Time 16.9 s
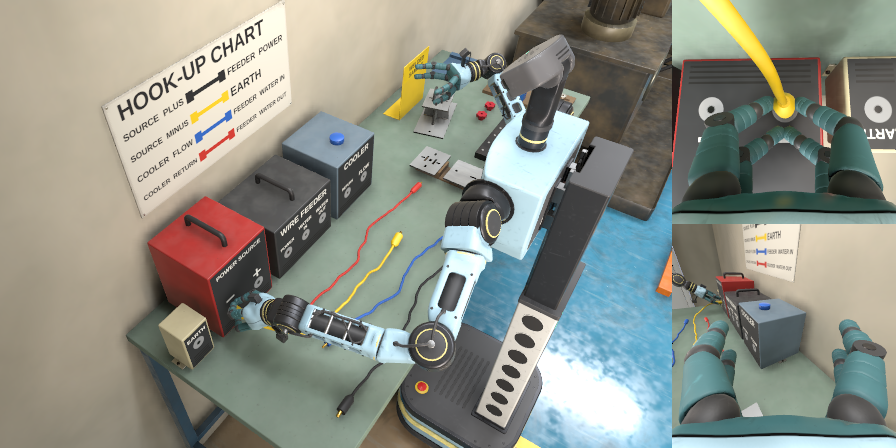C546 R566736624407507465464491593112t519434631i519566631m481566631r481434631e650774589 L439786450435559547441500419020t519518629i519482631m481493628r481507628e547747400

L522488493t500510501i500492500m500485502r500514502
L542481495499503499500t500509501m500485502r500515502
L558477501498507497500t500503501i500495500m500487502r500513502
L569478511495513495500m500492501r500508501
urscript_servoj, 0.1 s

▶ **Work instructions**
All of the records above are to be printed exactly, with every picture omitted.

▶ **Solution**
Time 16.9 s
C546 R566736624407507465464491593112t519434631i519566631m481566631r481434631e650774589 L439786450435559547441500419020t519518629i519482631m481493628r481507628e547747400

L522488493t500510501i500492500m500485502r500514502
L542481495499503499500t500509501m500485502r500515502
L558477501498507497500t500503501i500495500m500487502r500513502
L569478511495513495500m500492501r500508501
urscript_servoj, 0.1 s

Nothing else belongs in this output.